Tuesday, November 07, 2006

searching for meaning

having a very interesting conversation last night about art has prompted some thinking today . . . i think stemming from that age old dilemma about art and the artist - wherein immoral, corrupt human beings create objects of beauty. i remember confronting the dilemma myself in my teens when i realised that picasso was a womanising misogynist - but that guernica was one of the most profound and distrubing comments on war in the 20th century. perhaps its easier as a christian to understand this, since we know all himans to be broken people, who, in their brokeness, still attempt imago dei in creative acts.

the dilemma is further heightened for me by the reaslisation, a few years later, that art is not a force that necessarily improves or ameliorates the morality of the audience. this realisation came about in descriptions of concentration camp guards who would go home, kiss their children and listen to beethoven . . . encapsulated in the popular culture by the character amon goeth in spielburg's Schidler's List - a sensuous man who responded to beauty but whose morality was totally corrupt. it is these two aspects of the dilemma of art - it is not necessarily produced by moral beings or enjoyed by moral beings- that leads, i think to adorno: "After Auschwitz, to write a poem is barbaric." adorno, especially, was thinking of german culture, where the same society that produced Beethoven, Brecht and Mann could produce Hitler et al.

this dilemma is explored in a number of postmodern works - i think in particular of literary works - but the rise of abstraction into its purest forms since the holocaust is not insignificant either. what many decry as postmodernism's relativity and playfulness - think The Name of the Rose, The Last Kabbalist of Lisbon, Underworld, etc etc - is in fact an attempt to find a poetry (art) that is not barbaric, after Auschwitz.

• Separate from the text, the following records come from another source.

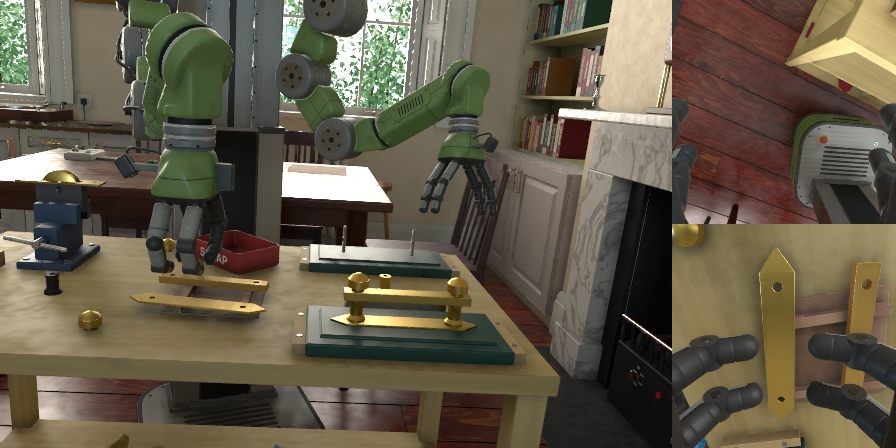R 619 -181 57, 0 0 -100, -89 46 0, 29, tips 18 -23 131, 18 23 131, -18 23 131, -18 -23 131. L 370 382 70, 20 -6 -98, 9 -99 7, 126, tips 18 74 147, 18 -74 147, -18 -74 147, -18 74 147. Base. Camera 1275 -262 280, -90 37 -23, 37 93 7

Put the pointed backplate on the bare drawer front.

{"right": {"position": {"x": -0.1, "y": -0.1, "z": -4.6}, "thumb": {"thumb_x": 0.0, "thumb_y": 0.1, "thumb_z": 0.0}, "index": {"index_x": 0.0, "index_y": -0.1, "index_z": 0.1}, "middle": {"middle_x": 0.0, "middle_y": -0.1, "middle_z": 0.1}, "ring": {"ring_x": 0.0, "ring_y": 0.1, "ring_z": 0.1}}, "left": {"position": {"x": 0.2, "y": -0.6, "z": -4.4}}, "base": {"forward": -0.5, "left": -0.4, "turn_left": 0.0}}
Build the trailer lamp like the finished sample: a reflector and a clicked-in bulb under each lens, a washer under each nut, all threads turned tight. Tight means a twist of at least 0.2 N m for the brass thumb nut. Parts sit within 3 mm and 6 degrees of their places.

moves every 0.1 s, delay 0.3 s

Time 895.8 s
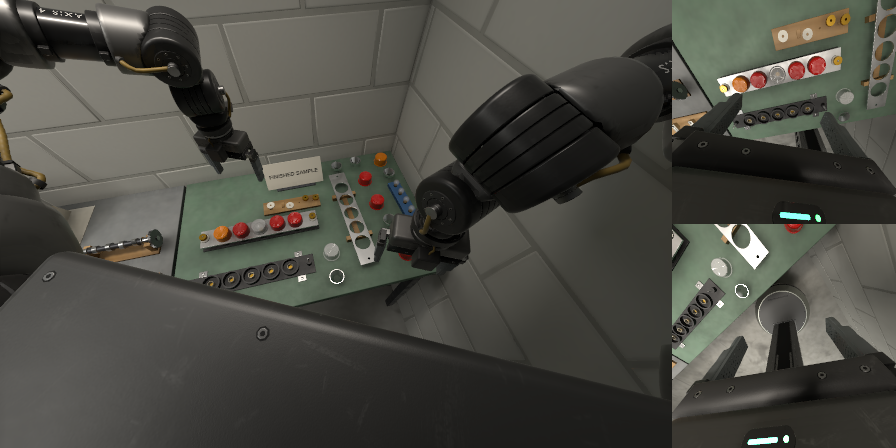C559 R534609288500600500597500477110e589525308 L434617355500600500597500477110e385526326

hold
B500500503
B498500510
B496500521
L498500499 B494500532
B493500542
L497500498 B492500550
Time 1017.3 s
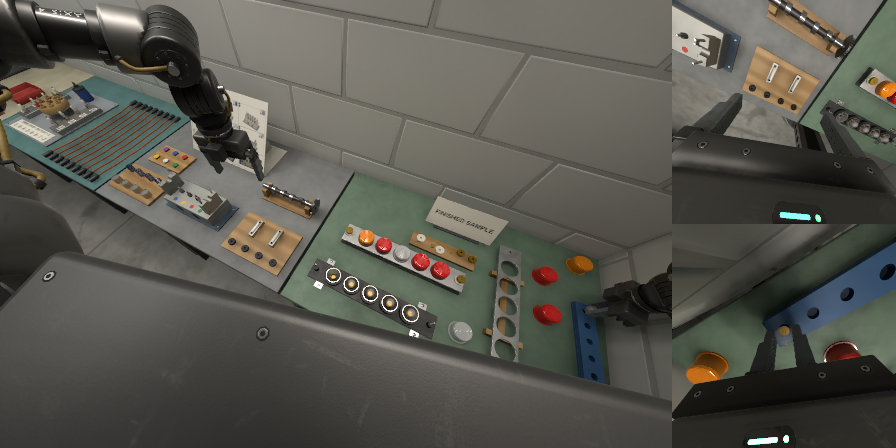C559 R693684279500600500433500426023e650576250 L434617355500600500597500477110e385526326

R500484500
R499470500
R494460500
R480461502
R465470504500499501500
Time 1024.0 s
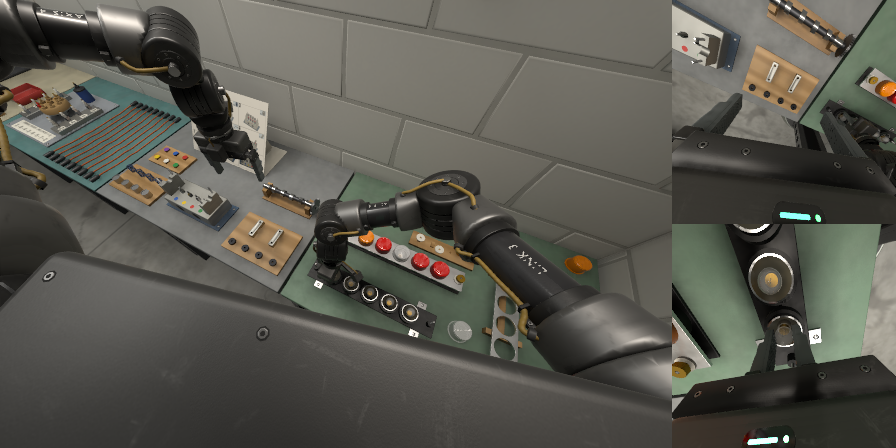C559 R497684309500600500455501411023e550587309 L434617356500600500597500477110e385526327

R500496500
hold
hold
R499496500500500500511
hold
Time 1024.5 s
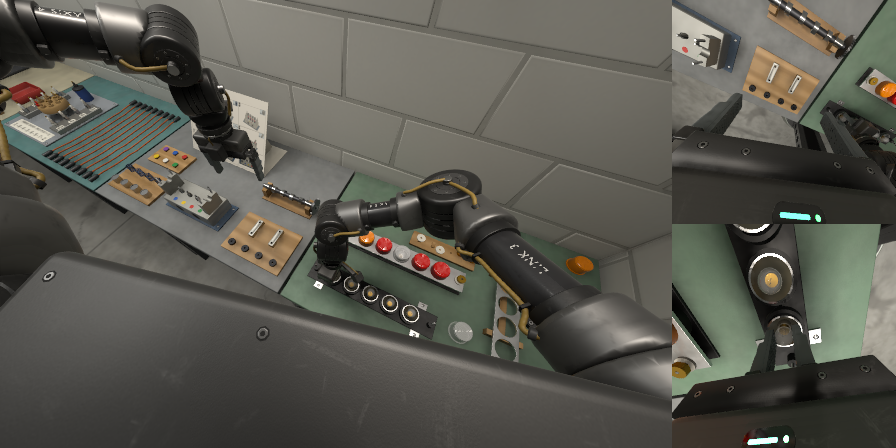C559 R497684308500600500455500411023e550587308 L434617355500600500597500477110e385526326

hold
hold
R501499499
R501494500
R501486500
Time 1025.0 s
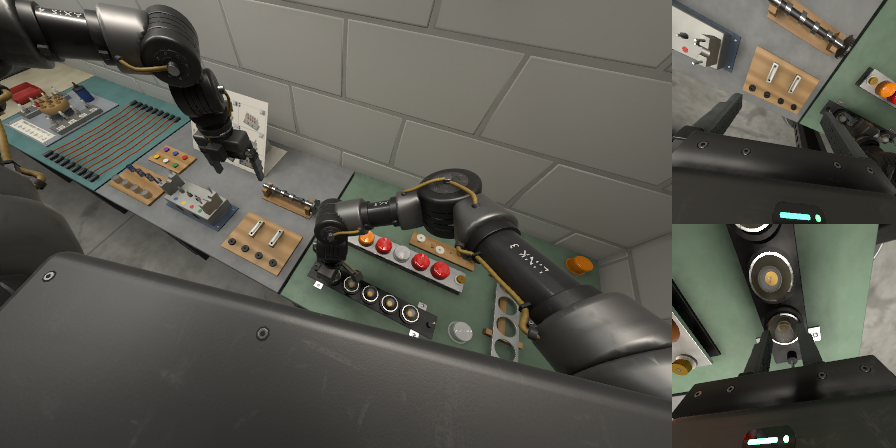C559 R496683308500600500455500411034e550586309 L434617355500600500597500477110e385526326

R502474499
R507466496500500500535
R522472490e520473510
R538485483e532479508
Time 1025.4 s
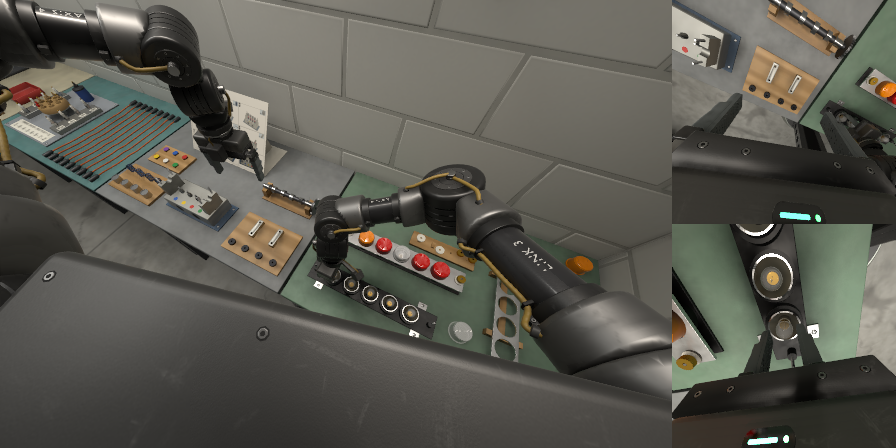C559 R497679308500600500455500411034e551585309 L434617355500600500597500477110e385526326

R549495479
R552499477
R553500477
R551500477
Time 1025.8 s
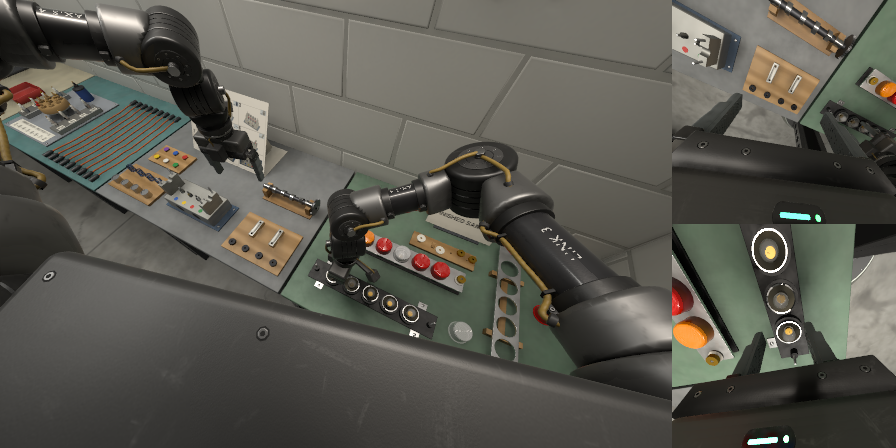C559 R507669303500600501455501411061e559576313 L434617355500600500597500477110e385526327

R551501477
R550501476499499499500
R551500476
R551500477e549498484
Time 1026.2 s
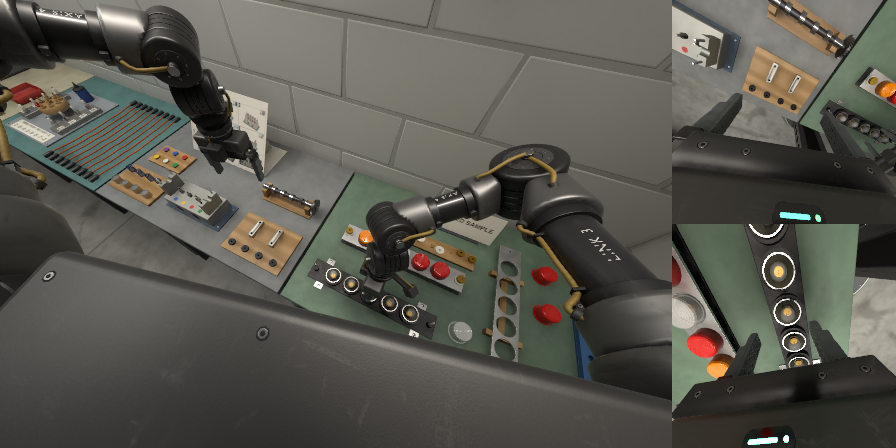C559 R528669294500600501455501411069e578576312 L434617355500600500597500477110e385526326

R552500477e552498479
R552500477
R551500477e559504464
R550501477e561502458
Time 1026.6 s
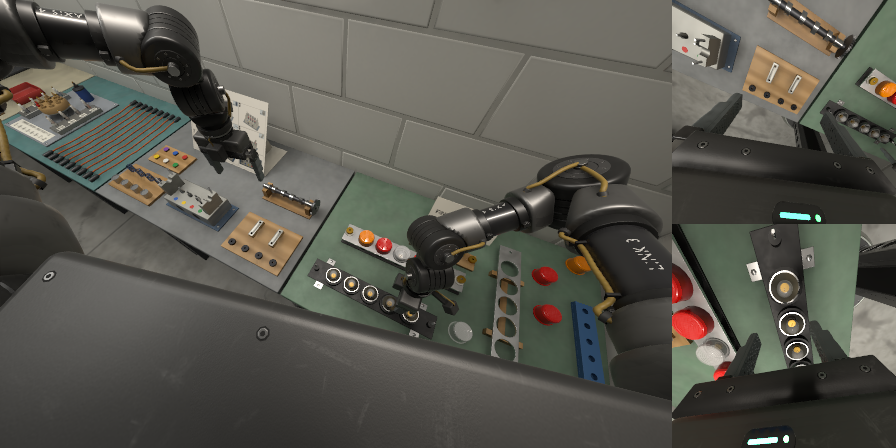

as we move away from that pure postmodernism into a broader sweep of the novel's styles, my hit pick for the week, a book, that while not at all inventive, playful, ludic etc in its style, is, like those classics of postmodernism, attempting to find a language that can write pain without diminishing it - Mister Pip by new zealand writer Lloyd Jones. His lyricism never overrides the power of the book's heart, which is a quiet contemplation on the meaning of art.

bringing me back to where i started: which is this - while art is not always a force for the good, it can be. there are moments when 2 hearts/souls/minds can join in the liminal space between the work and the audience, when a person can feel less alone, more human, just because, someone, somewhere, has once felt like them. great art can pierce the soul in just the right place, break the ice inside us, save us from the life we know. when we read (or in any other way interact with art) the people we meet are familiar to us, because as Twain said - we've met them on the river. its the river that art is for - that place of undisclosed and unfulfilled longing within us - which artists (be they moral or immoral) try in a broken, human way - to expose, reveal, connect.

only connect.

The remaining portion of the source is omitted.